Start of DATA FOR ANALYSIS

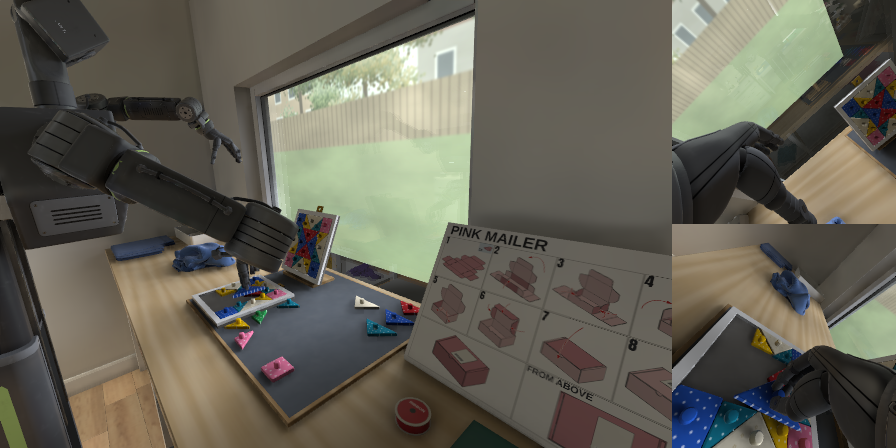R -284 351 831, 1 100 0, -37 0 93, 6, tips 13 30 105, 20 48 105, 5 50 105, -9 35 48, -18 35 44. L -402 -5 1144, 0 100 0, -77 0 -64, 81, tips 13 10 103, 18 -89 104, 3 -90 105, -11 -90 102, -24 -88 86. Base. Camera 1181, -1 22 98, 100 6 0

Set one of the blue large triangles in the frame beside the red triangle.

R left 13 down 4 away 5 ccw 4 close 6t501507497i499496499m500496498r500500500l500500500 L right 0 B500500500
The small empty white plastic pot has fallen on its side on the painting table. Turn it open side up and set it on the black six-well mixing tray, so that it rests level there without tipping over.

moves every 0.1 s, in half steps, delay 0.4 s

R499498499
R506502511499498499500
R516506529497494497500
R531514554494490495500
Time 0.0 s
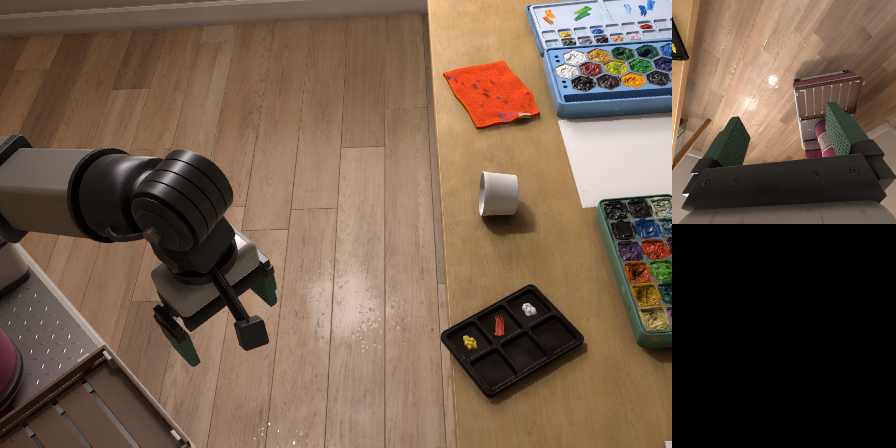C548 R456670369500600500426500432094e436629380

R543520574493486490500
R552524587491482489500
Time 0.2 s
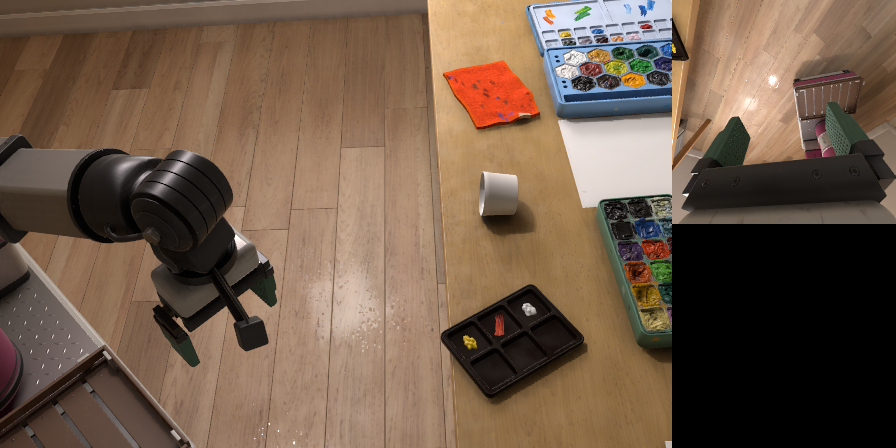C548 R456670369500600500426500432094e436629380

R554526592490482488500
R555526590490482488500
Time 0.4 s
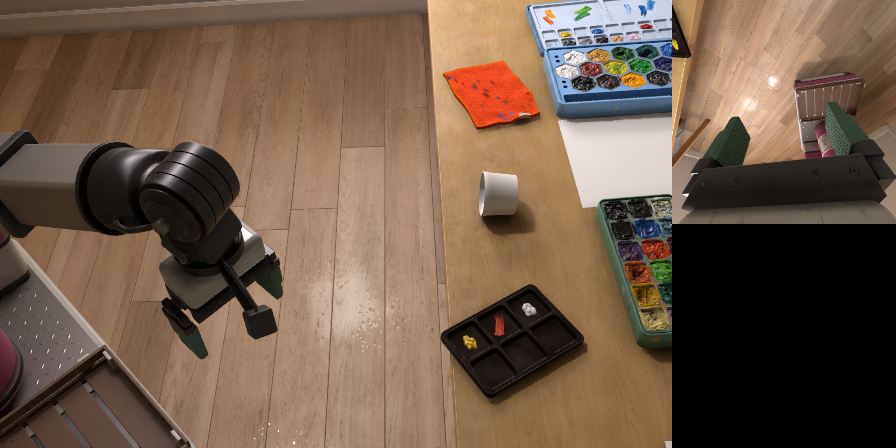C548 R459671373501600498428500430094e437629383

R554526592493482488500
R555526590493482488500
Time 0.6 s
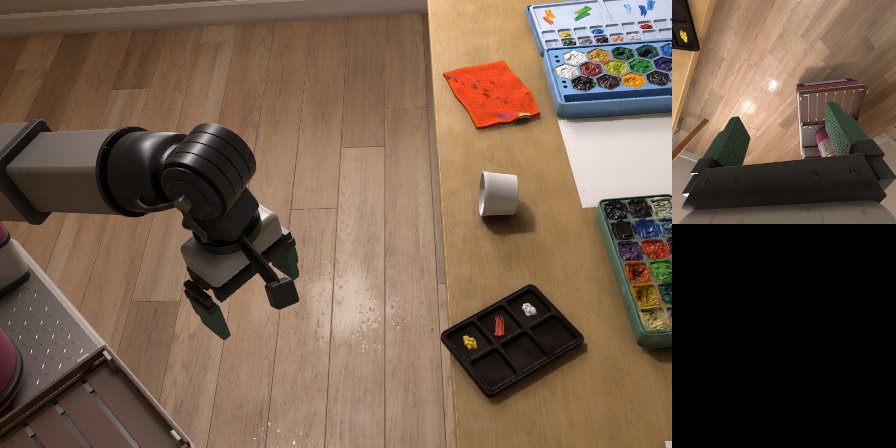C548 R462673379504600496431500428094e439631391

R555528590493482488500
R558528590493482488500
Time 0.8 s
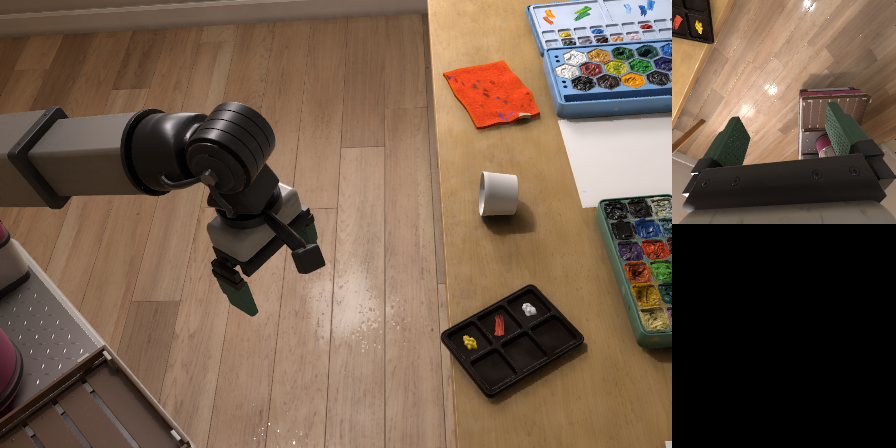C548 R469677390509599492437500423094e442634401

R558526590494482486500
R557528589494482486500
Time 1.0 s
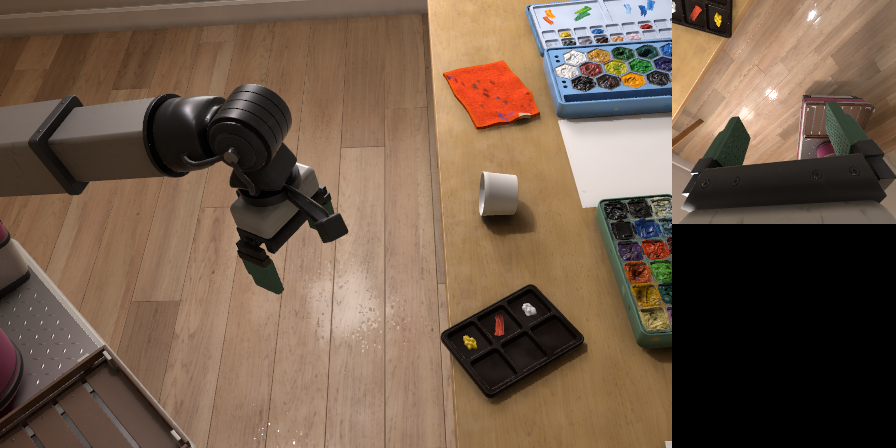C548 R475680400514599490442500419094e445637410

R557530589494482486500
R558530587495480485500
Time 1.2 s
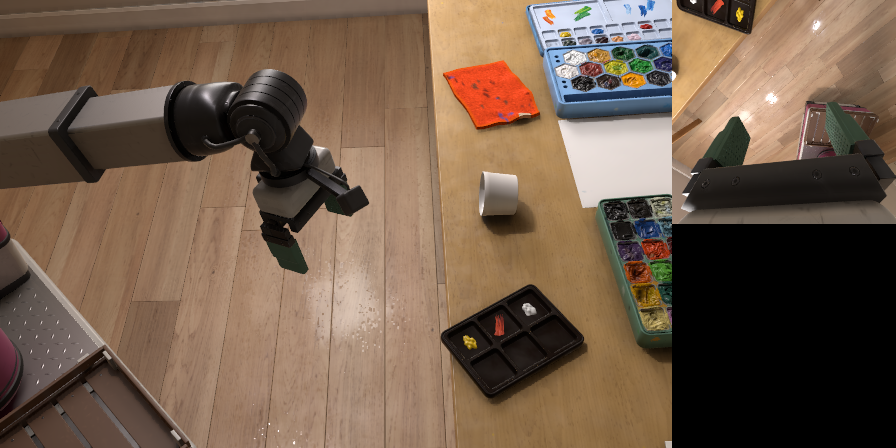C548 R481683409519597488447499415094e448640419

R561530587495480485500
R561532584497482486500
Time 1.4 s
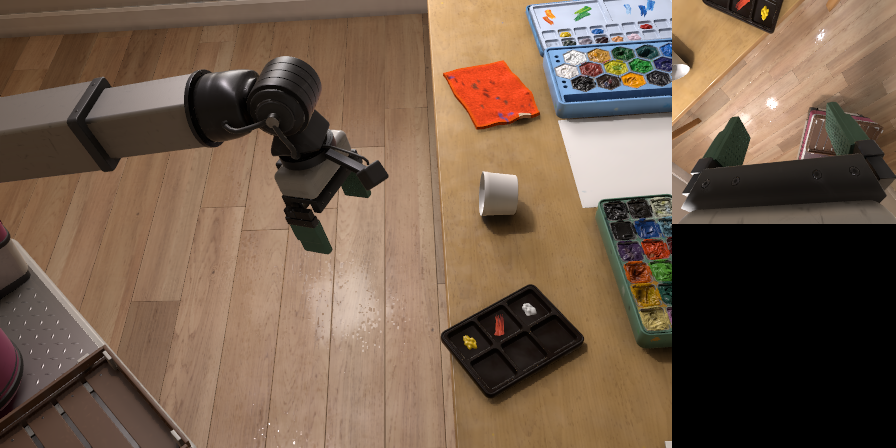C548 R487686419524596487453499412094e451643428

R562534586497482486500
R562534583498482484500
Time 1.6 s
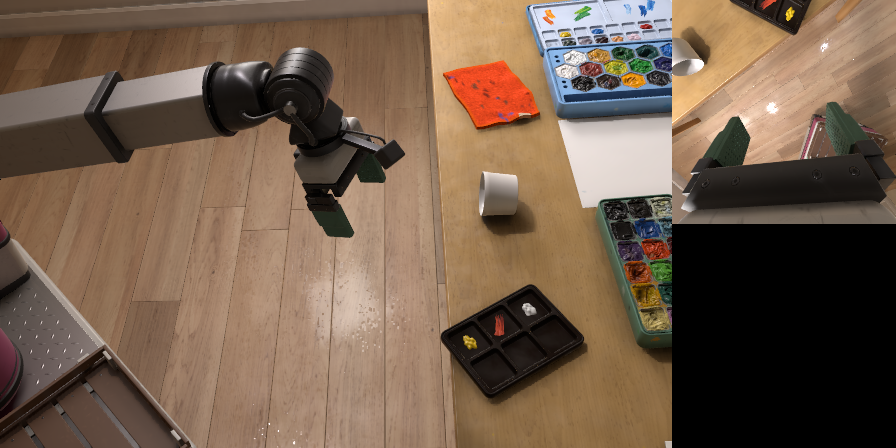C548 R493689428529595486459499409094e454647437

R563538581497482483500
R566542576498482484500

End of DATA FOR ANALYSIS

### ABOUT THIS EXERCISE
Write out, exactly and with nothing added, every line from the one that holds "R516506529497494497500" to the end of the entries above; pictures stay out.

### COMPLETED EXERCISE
R516506529497494497500
R531514554494490495500
Time 0.0 s
C548 R456670369500600500426500432094e436629380

R543520574493486490500
R552524587491482489500
Time 0.2 s
C548 R456670369500600500426500432094e436629380

R554526592490482488500
R555526590490482488500
Time 0.4 s
C548 R459671373501600498428500430094e437629383

R554526592493482488500
R555526590493482488500
Time 0.6 s
C548 R462673379504600496431500428094e439631391

R555528590493482488500
R558528590493482488500
Time 0.8 s
C548 R469677390509599492437500423094e442634401

R558526590494482486500
R557528589494482486500
Time 1.0 s
C548 R475680400514599490442500419094e445637410

R557530589494482486500
R558530587495480485500
Time 1.2 s
C548 R481683409519597488447499415094e448640419

R561530587495480485500
R561532584497482486500
Time 1.4 s
C548 R487686419524596487453499412094e451643428

R562534586497482486500
R562534583498482484500
Time 1.6 s
C548 R493689428529595486459499409094e454647437

R563538581497482483500
R566542576498482484500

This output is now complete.